Christopher R. Nichols; Kluttz, Reamer, Hayes, Adkins & Carter, by Michael S.
Adkins; and The Law Offices of James Scott Farrin, by J. Gabe Talton, for
amicus curiae North Carolina Advocates for Justice.
DIETZ, Judge.
Derrick Sykes was injured in a car accident and sought care at Nash Hospital.
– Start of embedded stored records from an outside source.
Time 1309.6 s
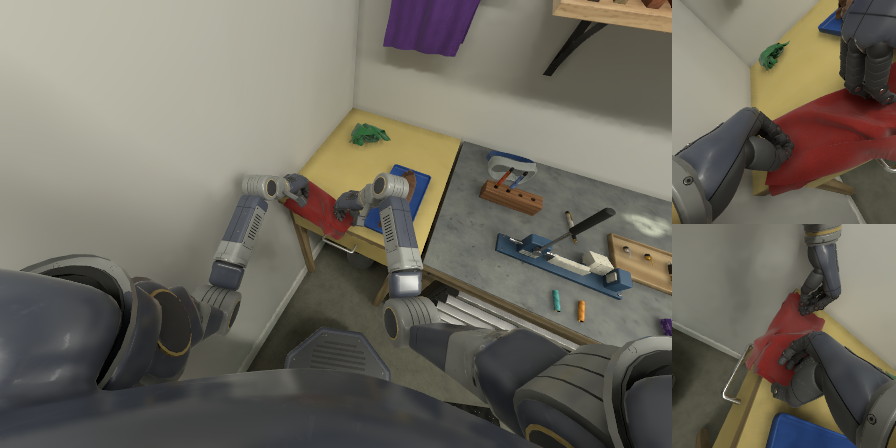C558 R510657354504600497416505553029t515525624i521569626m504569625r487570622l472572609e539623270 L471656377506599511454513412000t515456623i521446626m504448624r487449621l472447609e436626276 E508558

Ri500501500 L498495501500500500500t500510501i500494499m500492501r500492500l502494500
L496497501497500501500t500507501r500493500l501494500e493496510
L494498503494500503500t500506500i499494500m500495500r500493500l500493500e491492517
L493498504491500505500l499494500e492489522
After learning that another driver likely was liable for Sykes’s injuries, the hospital
made a choice that is the heart of this appeal: it chose not to bill Sykes’s health insurer
for his medical care and instead to rely on a statutory medical lien on any payments
Sykes received from the other driver.
SYKES V. VIXAMAR
Opinion of the Court
That choice matters because there is a statute prohibiting hospitals from
billing patients for charges that would have been covered by health insurance if the
hospital had timely submitted a claim. See N.C. Gen. Stat. § 131E-91(c). The issue in
this case is whether Section 131E-91(c) prevents a hospital from choosing to rely
solely on a medical lien on a future liability judgment, rather than also billing the
patient’s health insurer.
As explained below, we hold that hospitals may make this choice without
abandoning their medical liens. First, the text of the applicable statutes permits it.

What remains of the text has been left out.